As for girl protagonists, off the top of my head I can think of Julie of the Wolves, which was a huge seller in the Fairbanks bookstore I worked in (survival story), also the Wrinkle in Time series with Meg Murray & co, The Mixed-up Files of Mrs. Basil E. Frankenweiller (kids who liked puzzle type books always like this, regardless of sex) and, of course, the His Dark Materials series - Lyra carries the first book but boys are happy to follow her.
The thing about Looking Glass Wars is that it is not the same type of book as Alice in Wonderland. It's not a puzzle book or a "playing around with language" book. It's an action adventure. Beddor addresses this change a bit when he shows Alyss Heart's frustration with Lewis Carroll. She thinks he has made her world, which suffered from a civil war before the red queen returned, into something silly and harmless, not political and complicated. (The cool example of this is the real person behind the White Rabbit.) So you read this "retelling" if you want a book that is very action oriented and dark - it's all about movement and change and physical struggle. Also, I should point out that it doesn't just center on Alyss. There are chapters from the pov of the Hatter and also her friend Dodge who is very much a boy and eager for revenge.
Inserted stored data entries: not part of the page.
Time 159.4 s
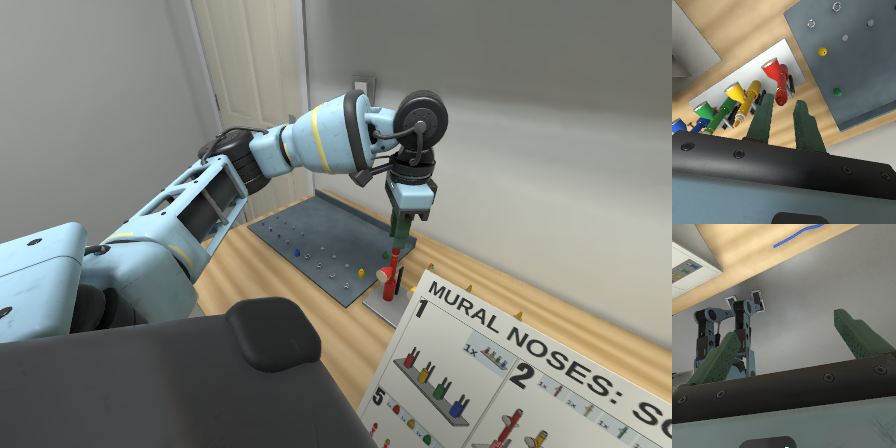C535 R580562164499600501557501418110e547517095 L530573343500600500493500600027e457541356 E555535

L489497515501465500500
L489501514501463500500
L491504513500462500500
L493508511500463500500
I think the book has some real value and I will be recommending it this fall. But I'm more intrigued by the girl/boy question that has spun out of this discussion and also the questions raised about retelling (or revisiting) classics.
Posted by: Colleen Mondor | 01 June 2006 at 12:48 AM
Almost verbatim conversation with a middle-school boy yesterday:
ME: Hey, I have a book for you.
HIM: Is it my kind of book?
ME: Well, there's a lot of fighting and blood.
HIM: Yep. That's my kind of book.
ME: It's kind of a re-telling of Alice in Wonderland.
HIM: Oh. [That's an "Oh" in a bad way.]
ME: But it's totally different -- the Mad Hatter has these crazy spinning blades at his wrists and he can flatten his hat down to throw and...
HIM: COOL. I want it!
So I lent my review copy to him. I'll keep everyone posted about how it goes.
I'm still with Colleen on selling girl-protaganist-books to boy-readers. I've found The Golden Compass to be more popular with boys than girls, for one. (Iorek helps sell it.)
I do think it helps if the boy is already a reader, though. (My middle-schooler is a huge reader.)
But I also feel Ali's pain on this one -- why bother pushing a book that you don't like when there are so many other great ones out there? (This is coming from someone who hatedhated HATED Artemis Fowl -- but I do suggest AF if I think it'll be a good fit.)
Posted by: Leila | 01 June 2006 at 06:33 AM
Ali - I'm right there with you. I enjoyed the book, and spent months trying to get people to buy, with little success, probably due to the ugly cover. I didn't realize that it hadn't been released in the States yet. Boy, did Canada get shafted on the marketing.
Posted by: Alex | 03 June 2006 at 03:20 PM
I LOVED the book thought it was absolutely amazing. I didn't actually know it was based on "Alice in wonderland" By lewis Carroll until I looked it up.
Posted by: | 13 May 2008 at 06:56 PM
I LOVED the book thought it was absolutely amazing. I didn't actually know it was based on "Alice in wonderland" By lewis Carroll until I looked it up. And I don't think it's a girly book or a book just for guys. I think anybody would like it really if they like books with lots of action and mythical/magical books. I know I sure loved it every chapter,page, sentence, and word.
Posted by: | 13 May 2008 at 06:59 PM
(Looks like I'm the first high school student to comment) I read this book because my friend recommended it to me and I loved it. I do agree about the fact that there's not much character development, and there were also too many holes in the plot. I liked it all the same. But the second book was a real letdown, the whole book seemed to be 80% Hatter and 20% Alyss, they should have focused more on Alyss and Dodge.